Written by: Jon Weisberger
Oddly enough, while I’ve been a Nashville resident for more than 15 years, I was in California when Brandon Godman called in January of 2017 to tell me about the effort to get California Bluegrass Association support for a bluegrass-themed float in the Bay Area’s Pride Parade that year. He and I share some Kentucky connections, some colorful touring memories, and I was among the friends he shared some stories with about the issues he’d had as a gay bluegrass fiddler even before Jewly Hight’s great piece (check it out!) about him in the Oxford American brought them into wider view. So I took his call seriously.
Though Chris Jones and I had taken part in the Shout & Shine showcase at the IBMA’s World of Bluegrass the previous fall, I count this as the beginning of my real engagement with Bluegrass Pride. I joined the CBA and wrote something encouraging about the project on the CBA website’s bulletin board, but I also realized that I could afford to go out to the Bay Area and be a supporter right there, on the street. So I did. And that was, not to be too corny about it, a heartwarming experience.

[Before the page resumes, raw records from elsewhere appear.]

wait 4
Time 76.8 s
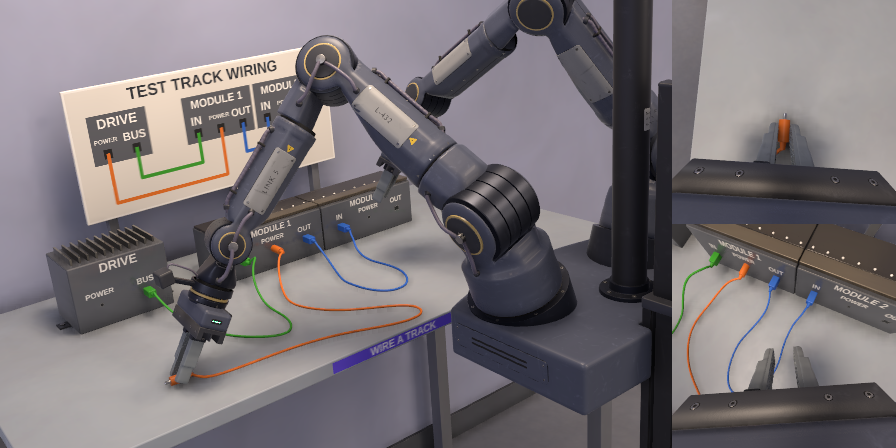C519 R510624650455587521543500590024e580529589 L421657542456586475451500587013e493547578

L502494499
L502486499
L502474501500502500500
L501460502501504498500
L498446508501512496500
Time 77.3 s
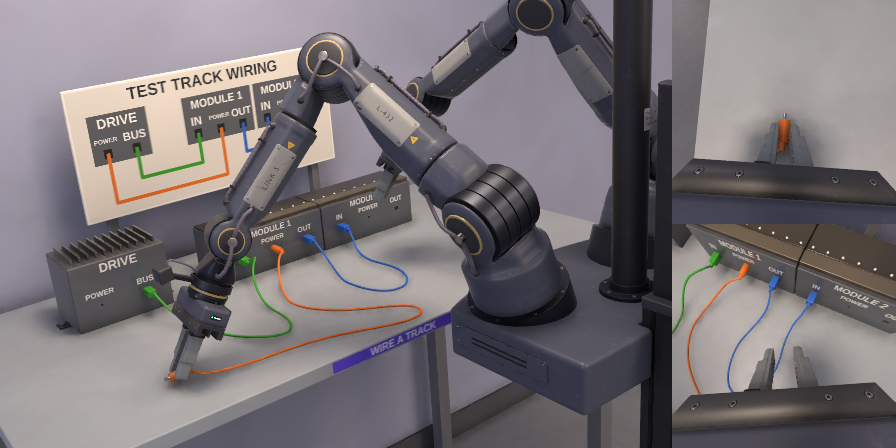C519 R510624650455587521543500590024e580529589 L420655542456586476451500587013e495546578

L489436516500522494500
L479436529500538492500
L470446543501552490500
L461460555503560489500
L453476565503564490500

Since then, I’ve thought some about why that’s so, and the answers seem pretty clear to me. On the one hand, my parents worked to instill in me a bedrock belief in equality that says the bluegrass scene (not to mention the world beyond it) must be genuinely open and welcoming to all on a genuinely equal basis—that everyone has an equal right to bluegrass! And, on the other hand, I have such a strong love for this music that I believe it, the industry that creates and distributes it, and the audience that sustains it all have something to offer many more people than they currently reach. So what was not to love about Bluegrass Pride—joining pride and equality and “Foggy Mountain Breakdown” in one glorious mash-up?

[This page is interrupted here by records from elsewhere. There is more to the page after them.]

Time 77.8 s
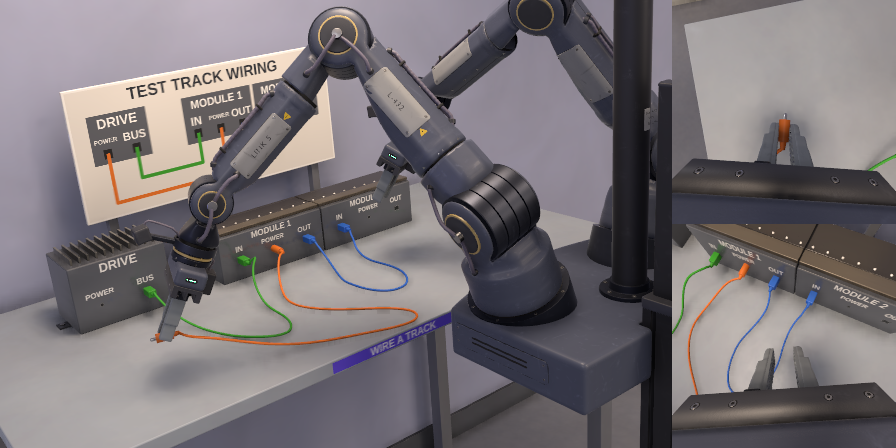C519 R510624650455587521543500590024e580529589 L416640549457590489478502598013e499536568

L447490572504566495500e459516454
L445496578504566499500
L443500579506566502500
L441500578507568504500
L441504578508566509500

Lately, though, I’ve been thinking about something a little more complicated, and that is our tendency to link the recognition of diversity in musical approaches to diversity among musicians. I remember stopping at a fast food joint in Ohio years ago while driving to a festival, and when we told the gal behind the counter that we played bluegrass, her response was, “Oh, you mean that whiny old stuff?” I found myself torn between wanting to respond, “Hey, it’s not just that whiny old stuff”—which is, of course, true—and wanting to say, “Hey, what’s wrong with that whiny old stuff? It’s great!” Which is also true.
That is, so to speak, the dialectic of bluegrass. Some of us are drawn irresistibly to a lifetime of digging into the subtleties and richness of the strict bluegrass legacy - subtleties and richness that are often ignored by self-proclaimed “traditionalists.” For others, building on that legacy by exploring new directions that encompass other sounds and influences is the compulsion. In IBMA-speak, these two approaches are often referred to as the roots and branches of bluegrass, and it’s a powerful metaphor that testifies to the need for both—not necessarily in the work of any one musician or group of musicians, but in the entire body of work that gets called bluegrass. Without a critical mass of musicians whose passions are most deeply stirred by the classic sounds and a legion of musicians deeply attuned to other musical currents, bluegrass is all too likely to either lose its connection to tradition altogether or to become a museum piece.
But despite this need for some kind of cosmic balance within the bluegrass field, it is clear that the broader roots music scene and the even larger musical industry beyond it tilt toward one side. The evidence is easy enough to see: artists are praised for reinventing themselves; “edgy” is almost universally accepted as a term of praise; those who break the rules and stretch the boundaries are acclaimed, while those who don’t are overlooked, if not dismissed outright for offering nothing more than the “same old same old.” Sure, there’s room for the occasional nostalgia act or lovingly detailed retro presentation, but their popularity is often fleeting, while those who face up to the challenge of making new music within older frameworks on a long-term basis find the path to success—even modest success—especially hard.
To put it bluntly, then, traditional bluegrass is disadvantaged; its attractions for musicians are, especially these days, more artistic than commercial. And that, in turn, means that it must be especially open and accessible, encouraging anyone with a love for those sounds to find their place within the community. Yet it’s hardly controversial to note that the culture of traditional bluegrass has been and still can be less than welcoming to women; to people of color; to people of different sexual orientations and gender identities.
Even if one sets aside the fundamental values of fairness, equality, and inclusivity, those barriers are profoundly destructive to the long-range survival of this powerful, distinctive kind of music. It would be a terrible shame for our bluegrass community to give musicians the message that the only path to genuine inclusion lies through the branches of bluegrass, that diversity of identity can only be found in the more musically diverse end of the spectrum. Bluegrassers—particularly those of us whose inclinations lean toward the traditional—are fond of saying that the only thing that matters is, can you pick? It’s about time that we start taking that seriously.